In this research, we construct mutual information networks using gene expression profiles of glioblast and renal in normal condition and cancer conditions. The method of cascading failure is firstly applied in gene networks to explore the relationship of structure and robustness. The sources of raw gene expression data and the manipulations of the data are presented in Section “Data Source and Processing”. Section “Construct Mutual Information Networks” shows the mutual information gene networks constructed from the processed data sets. Section “Cascading Failure Model” shows the cascading failure model and our main results. A conclusion and discussion section comes to the end of the paper with some open problems.

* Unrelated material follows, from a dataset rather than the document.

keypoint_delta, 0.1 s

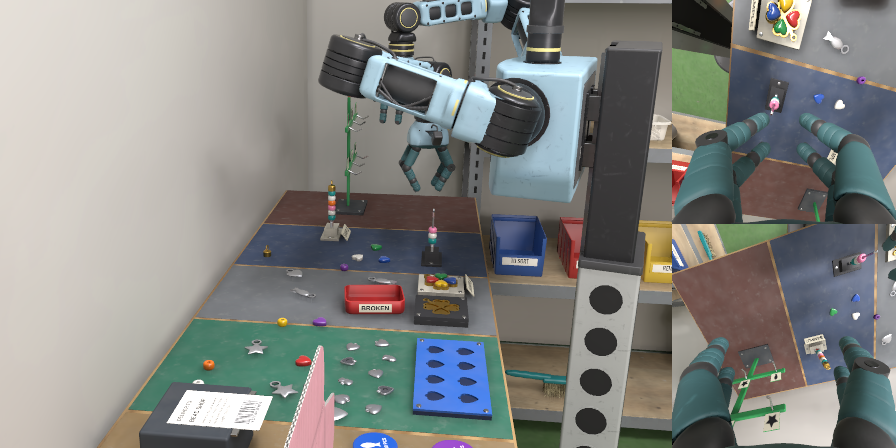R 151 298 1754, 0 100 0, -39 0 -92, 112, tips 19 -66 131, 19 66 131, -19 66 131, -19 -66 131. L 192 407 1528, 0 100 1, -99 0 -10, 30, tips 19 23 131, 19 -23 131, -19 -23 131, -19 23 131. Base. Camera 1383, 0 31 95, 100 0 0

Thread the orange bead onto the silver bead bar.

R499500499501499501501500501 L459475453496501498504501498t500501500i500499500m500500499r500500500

Data Source and Processing

Data Source

The sample data of glioma are chosen from GPL570 in NCBI. They are all from GSE4290. The group with cancer called experiment group I, stages II, III, IV include 45, 31, 81 samples respectively. The group without cancer called control group I has 23 samples. The sample data of renal cancer are chosen from GPL570 in NCBI too. The group with cancer called experiment group II, stages I, II, III include 30, 22, 30 samples, and they are all from GSE2109. The group without cancer called control group II has 30 samples which come from GSE11024, GSE12606, GSE3526, GSE7307, and GSE7392 (The detail can be seen in)¹. Control group I and control group II are called control group. Experiment group I and experiment group II are called experiment group. The detail is shown in Table 1. Each of these data sets includes p-values and P-M-A (P, A, and M respectively stand for presence, absence, and margin) for 20,827 genes, corresponding to 54,676 probes.

TABLE 1

Table 1. The data source.

Selection of Cancer-Related Genes

Begin with the 54,676 probes above, we first delete probes that corresponding to no gene or more than one gene. There were 20,827 probes left. Next, if more than one probe corresponding to a gene, the expression profile of this gene is determined by the mean value of the profiles of corresponding probes, thus, there were 19,802 genes left. It is too complex to construct and analyze the mutual information networks for all genes in the data sets. So, it is necessary to delete a part of genes and reserve the most important genes. We use Wilcoxon rank sum test to select genes that have obvious differences between control group and experiment groups. Taking glioma for example. Firstly, the control group I and stage II of experiment group I are used with Wilcoxon rank sum test, and we obtain a group of genes charged GI_II. And then the control group I and stage III of experiment group I, the control group I and stage IV of experiment group I is used with Wilcoxon rank sum test, and obtain genes set GI_III and GI_IV respectively. The significance level of Wilcoxon rank sum test is 2.5 × 10⁻⁷. The intersection of GI_II, GI_III, and GI_IV, that is G1 = GI_II∩GI_III∩GI_IV. The obtained data set G1 is the working data set. We deal with the renal cancer data with the same method in the significance level of wilcoxon rank sum test 1.5 × 10⁻⁸, and obtain the working data set G2. The rank sum test results are shown in Table 2.

TABLE 2

Table 2. The rank sum test results of glioma and renal cancer.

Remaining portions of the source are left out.